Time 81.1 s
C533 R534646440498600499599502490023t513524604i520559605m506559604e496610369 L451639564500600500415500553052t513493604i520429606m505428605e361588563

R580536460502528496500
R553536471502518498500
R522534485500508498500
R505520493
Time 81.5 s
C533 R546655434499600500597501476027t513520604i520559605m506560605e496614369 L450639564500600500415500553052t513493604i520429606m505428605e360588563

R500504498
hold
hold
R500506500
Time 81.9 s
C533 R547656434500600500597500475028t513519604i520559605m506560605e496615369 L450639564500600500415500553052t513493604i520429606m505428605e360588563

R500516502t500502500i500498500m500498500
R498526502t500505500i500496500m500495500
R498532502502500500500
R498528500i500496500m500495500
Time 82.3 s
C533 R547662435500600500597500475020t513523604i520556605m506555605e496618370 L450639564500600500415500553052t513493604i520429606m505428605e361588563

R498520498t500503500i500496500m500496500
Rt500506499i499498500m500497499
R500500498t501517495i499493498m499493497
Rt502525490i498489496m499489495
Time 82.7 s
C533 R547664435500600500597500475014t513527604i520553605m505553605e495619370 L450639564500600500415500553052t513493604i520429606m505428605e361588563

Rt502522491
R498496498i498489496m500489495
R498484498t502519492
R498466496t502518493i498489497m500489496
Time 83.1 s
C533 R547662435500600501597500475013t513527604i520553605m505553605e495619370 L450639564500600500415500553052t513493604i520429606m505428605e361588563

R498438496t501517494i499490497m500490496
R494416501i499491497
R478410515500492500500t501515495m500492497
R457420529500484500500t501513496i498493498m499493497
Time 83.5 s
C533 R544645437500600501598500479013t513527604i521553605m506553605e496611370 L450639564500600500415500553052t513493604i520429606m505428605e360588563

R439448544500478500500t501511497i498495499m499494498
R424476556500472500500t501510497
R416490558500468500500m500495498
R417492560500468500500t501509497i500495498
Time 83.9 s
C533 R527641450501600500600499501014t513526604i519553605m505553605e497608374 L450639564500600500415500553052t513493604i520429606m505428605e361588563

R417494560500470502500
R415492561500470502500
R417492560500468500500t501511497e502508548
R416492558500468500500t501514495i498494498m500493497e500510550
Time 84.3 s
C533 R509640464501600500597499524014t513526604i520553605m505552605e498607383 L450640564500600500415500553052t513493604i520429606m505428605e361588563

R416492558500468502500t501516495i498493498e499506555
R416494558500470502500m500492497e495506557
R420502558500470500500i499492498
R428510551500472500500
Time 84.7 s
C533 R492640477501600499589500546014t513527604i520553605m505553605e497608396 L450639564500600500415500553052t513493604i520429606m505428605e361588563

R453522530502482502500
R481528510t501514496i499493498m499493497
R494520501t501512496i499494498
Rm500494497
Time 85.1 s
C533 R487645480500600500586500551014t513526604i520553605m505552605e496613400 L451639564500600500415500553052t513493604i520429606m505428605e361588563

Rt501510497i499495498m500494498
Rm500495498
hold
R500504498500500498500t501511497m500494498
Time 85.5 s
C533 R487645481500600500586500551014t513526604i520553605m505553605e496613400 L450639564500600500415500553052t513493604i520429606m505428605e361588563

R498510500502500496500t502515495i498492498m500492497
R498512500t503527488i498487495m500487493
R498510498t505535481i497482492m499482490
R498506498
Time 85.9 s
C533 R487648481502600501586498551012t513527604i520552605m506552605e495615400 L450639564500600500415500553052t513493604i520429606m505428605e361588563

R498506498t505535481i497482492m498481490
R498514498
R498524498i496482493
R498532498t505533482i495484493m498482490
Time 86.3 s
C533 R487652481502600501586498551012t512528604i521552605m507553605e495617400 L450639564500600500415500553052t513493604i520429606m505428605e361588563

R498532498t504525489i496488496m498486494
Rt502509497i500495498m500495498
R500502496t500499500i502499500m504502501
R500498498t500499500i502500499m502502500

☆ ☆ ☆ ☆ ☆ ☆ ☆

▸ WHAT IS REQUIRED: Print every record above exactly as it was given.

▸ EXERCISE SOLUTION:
Time 81.1 s
C533 R534646440498600499599502490023t513524604i520559605m506559604e496610369 L451639564500600500415500553052t513493604i520429606m505428605e361588563

R580536460502528496500
R553536471502518498500
R522534485500508498500
R505520493
Time 81.5 s
C533 R546655434499600500597501476027t513520604i520559605m506560605e496614369 L450639564500600500415500553052t513493604i520429606m505428605e360588563

R500504498
hold
hold
R500506500
Time 81.9 s
C533 R547656434500600500597500475028t513519604i520559605m506560605e496615369 L450639564500600500415500553052t513493604i520429606m505428605e360588563

R500516502t500502500i500498500m500498500
R498526502t500505500i500496500m500495500
R498532502502500500500
R498528500i500496500m500495500
Time 82.3 s
C533 R547662435500600500597500475020t513523604i520556605m506555605e496618370 L450639564500600500415500553052t513493604i520429606m505428605e361588563

R498520498t500503500i500496500m500496500
Rt500506499i499498500m500497499
R500500498t501517495i499493498m499493497
Rt502525490i498489496m499489495
Time 82.7 s
C533 R547664435500600500597500475014t513527604i520553605m505553605e495619370 L450639564500600500415500553052t513493604i520429606m505428605e361588563

Rt502522491
R498496498i498489496m500489495
R498484498t502519492
R498466496t502518493i498489497m500489496
Time 83.1 s
C533 R547662435500600501597500475013t513527604i520553605m505553605e495619370 L450639564500600500415500553052t513493604i520429606m505428605e361588563

R498438496t501517494i499490497m500490496
R494416501i499491497
R478410515500492500500t501515495m500492497
R457420529500484500500t501513496i498493498m499493497
Time 83.5 s
C533 R544645437500600501598500479013t513527604i521553605m506553605e496611370 L450639564500600500415500553052t513493604i520429606m505428605e360588563

R439448544500478500500t501511497i498495499m499494498
R424476556500472500500t501510497
R416490558500468500500m500495498
R417492560500468500500t501509497i500495498
Time 83.9 s
C533 R527641450501600500600499501014t513526604i519553605m505553605e497608374 L450639564500600500415500553052t513493604i520429606m505428605e361588563

R417494560500470502500
R415492561500470502500
R417492560500468500500t501511497e502508548
R416492558500468500500t501514495i498494498m500493497e500510550
Time 84.3 s
C533 R509640464501600500597499524014t513526604i520553605m505552605e498607383 L450640564500600500415500553052t513493604i520429606m505428605e361588563

R416492558500468502500t501516495i498493498e499506555
R416494558500470502500m500492497e495506557
R420502558500470500500i499492498
R428510551500472500500
Time 84.7 s
C533 R492640477501600499589500546014t513527604i520553605m505553605e497608396 L450639564500600500415500553052t513493604i520429606m505428605e361588563

R453522530502482502500
R481528510t501514496i499493498m499493497
R494520501t501512496i499494498
Rm500494497
Time 85.1 s
C533 R487645480500600500586500551014t513526604i520553605m505552605e496613400 L451639564500600500415500553052t513493604i520429606m505428605e361588563

Rt501510497i499495498m500494498
Rm500495498
hold
R500504498500500498500t501511497m500494498
Time 85.5 s
C533 R487645481500600500586500551014t513526604i520553605m505553605e496613400 L450639564500600500415500553052t513493604i520429606m505428605e361588563

R498510500502500496500t502515495i498492498m500492497
R498512500t503527488i498487495m500487493
R498510498t505535481i497482492m499482490
R498506498
Time 85.9 s
C533 R487648481502600501586498551012t513527604i520552605m506552605e495615400 L450639564500600500415500553052t513493604i520429606m505428605e361588563

R498506498t505535481i497482492m498481490
R498514498
R498524498i496482493
R498532498t505533482i495484493m498482490
Time 86.3 s
C533 R487652481502600501586498551012t512528604i521552605m507553605e495617400 L450639564500600500415500553052t513493604i520429606m505428605e361588563

R498532498t504525489i496488496m498486494
Rt502509497i500495498m500495498
R500502496t500499500i502499500m504502501
R500498498t500499500i502500499m502502500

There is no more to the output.